Tuesday, June 24, 2008

Are Concerns About Inflation Inflated?

M2: Percentage Change from Year Ago
M2: Monthly Percent Change, At an Annual Rate
The charts above (click to enlarge) are from the St. Louis Fed's most recent "Monetary Trends" report for M2 growth on a: a) percent change from a year ago basis (top chart), and b) monthly percent change at an annual rate basis (bottom chart).

If stability in the growth of M2 was one measure of monetary policy stability, it would seem like the Fed has been doing a pretty good job. The year-to-year change has been steady at about 5% in 2004, 2005, 2006, 2007 and 2008. It's almost as if the Fed has had a fixed money growth rule for M2 of 5% per year since 2004. Although the month-to-month annualized change spiked in early 2008, it is now down to about 0%.

Doesn't this mean that inflation should NOT be a problem?

5 Comments:

At 6/24/2008 9:36 PM, Anonymous Anonymous said...

So then what explains the significant fall in the foreign exchange value of the dollar over the last few years? I assume you're willing to attribute the run-up in oil prices to an increased demand from emerging markets throughout the world. But what about gold? The price of gold in USD per ounce has about tripled since 2000. I don't know what else could explain that other than significant inflation, as I doubt the demand for gold products has risen by so much. Perhaps the inflation is showing up in other forms? I'm not an expert, but if I've understood the news correctly, the Fed has been preoccupied with swapping fairly liquid assets to banks for their frozen assets. I've read that these actions have taken up approximately half of the Fed's balance sheet (from 800 to 400 billion). Could an explanation of inflation come from there?

 
At 6/24/2008 10:20 PM, Blogger Vijay said...

It seems to me that the major confusion that many people have, especially in the media, is what inflation actually is. Many will often use inflation to refer to price inflation and then later refer to inflation in the monetary sense.

The two are distinct, and the distinction is key to understanding what is occurring right now.

I highly recommend this blog post by my friend Jon.


It is possible to have both monetary deflation and rising commodity prices if there is diminished demand for the underlying currency in which the commodities are being priced.

Mike Shedlock (whose blog is excellent) makes an excellent case that we are facing monetary deflation right now.

 
At 6/25/2008 2:37 AM, Anonymous Anonymous said...

More foolishness from this moron. I doubt Ill come back to this site-this guy hasnt a clue about the business world, nor does he probably even buy groceries for himself.
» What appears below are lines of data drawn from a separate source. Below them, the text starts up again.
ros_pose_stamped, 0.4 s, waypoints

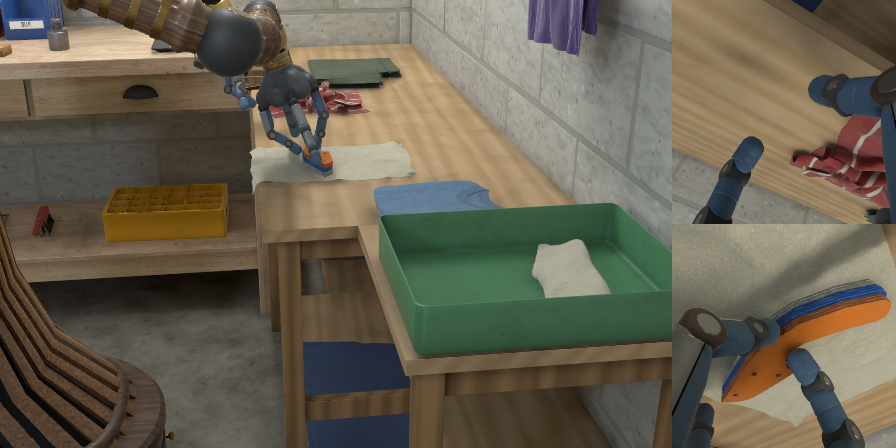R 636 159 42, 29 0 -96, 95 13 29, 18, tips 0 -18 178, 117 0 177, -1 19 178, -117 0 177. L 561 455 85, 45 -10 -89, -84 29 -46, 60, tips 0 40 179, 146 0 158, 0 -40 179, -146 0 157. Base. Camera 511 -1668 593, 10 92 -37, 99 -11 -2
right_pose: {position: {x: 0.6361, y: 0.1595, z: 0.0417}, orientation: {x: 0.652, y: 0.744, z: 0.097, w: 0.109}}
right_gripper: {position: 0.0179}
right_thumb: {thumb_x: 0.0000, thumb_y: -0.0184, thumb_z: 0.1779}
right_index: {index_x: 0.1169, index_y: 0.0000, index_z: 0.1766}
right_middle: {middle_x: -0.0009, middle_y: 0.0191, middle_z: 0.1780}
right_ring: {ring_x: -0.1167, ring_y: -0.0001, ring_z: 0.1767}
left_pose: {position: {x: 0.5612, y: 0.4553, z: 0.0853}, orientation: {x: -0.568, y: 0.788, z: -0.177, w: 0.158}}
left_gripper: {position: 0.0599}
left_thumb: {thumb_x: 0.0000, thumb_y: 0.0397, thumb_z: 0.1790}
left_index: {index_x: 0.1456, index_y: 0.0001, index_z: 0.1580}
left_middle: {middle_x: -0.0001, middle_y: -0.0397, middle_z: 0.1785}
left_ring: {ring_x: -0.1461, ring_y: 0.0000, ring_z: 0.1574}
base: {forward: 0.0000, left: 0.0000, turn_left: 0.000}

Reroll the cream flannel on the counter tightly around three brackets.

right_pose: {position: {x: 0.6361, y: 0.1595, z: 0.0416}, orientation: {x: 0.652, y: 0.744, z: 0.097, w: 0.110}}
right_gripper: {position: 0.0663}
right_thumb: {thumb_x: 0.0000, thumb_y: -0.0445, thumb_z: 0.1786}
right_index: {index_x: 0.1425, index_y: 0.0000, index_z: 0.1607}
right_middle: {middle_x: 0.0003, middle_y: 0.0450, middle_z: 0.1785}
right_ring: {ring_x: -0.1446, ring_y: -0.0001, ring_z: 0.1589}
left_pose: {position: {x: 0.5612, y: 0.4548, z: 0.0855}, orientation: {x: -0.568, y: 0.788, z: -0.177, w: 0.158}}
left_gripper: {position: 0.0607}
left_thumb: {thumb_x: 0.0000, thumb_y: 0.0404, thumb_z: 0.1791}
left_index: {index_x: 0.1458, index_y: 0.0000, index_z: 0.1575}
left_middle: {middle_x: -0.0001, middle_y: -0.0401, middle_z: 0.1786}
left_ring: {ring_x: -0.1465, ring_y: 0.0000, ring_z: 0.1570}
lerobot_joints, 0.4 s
Inflation is not just a measure of money supply internally its also a measure of how much that money will actually purchase in goods and services. USD collapse has escalated oil prices which has found its way into everything non discretionary. While we have deflation in financial assets, we have inflation in non discretionary items, items that used to be elastic in demand, are no longer. Its called Stagflation, Professor Clueless.

 
At 6/25/2008 7:14 AM, Anonymous Anonymous said...

Anon. 2:37

I guess you did not like through the 1970s like the rest of us.

P.S. This blog is a discussion of ideas not an excuse for ad hominem attacks against Prof. Perry or anyone else. I hope that you will decide not to visit again since it would seem apparent from the simplicity of your ideas that you have little to contribute aside from rudeness.

Vijay,

Thank you for the interesting links.

 
At 6/25/2008 8:09 AM, Blogger Unknown said...

Dear prof. Perry:

Plotting percent M2 change from a year ago, noting the "steady" change of 5% and then trying to argue about inflation is a straw man.

To start with, an average of a 5% change from a year ago for the last 20 years is a lot. Using the 72 rule, M2 doubles in value in about 14 years. That's a lot of money.

Why haven't we seen inflation then in the pervious years? One possible explanation is that up to recently we had financial asset inflation that peaked in 2000 with the dot com bubble.

Since the time financial assets lost their appeal, money started flowing into commodities. We now witness the results of this shift and inflation will rise.

To summarize, it was the flow of money into financial paper assets that prevented inflation from rising in the late 90s up to last year. Now that financials and also industrials are correcting, inflation will rise as a result of an irresponsible and reckless monetary and fiscal policy of the last 15 years or more.


America needs to go into a deep recession to correct the excess and this means rates must go up to maybe 7% or more soon, otherwise dollar will plunge more, oil will skyrocket more, commodities will rise and inflation will go to previously not experienced levels with great impact to economic and social stability.

Another solution would be to decouple dollar from commodities. Make commodities payable in gold or something else. Maybe the Europeans would like to have oil priced in Euro (if they are stupid enough, which is maybe the case) Lose your prestige for keeping your dignity and stability.

You can't have your cake and eat it too.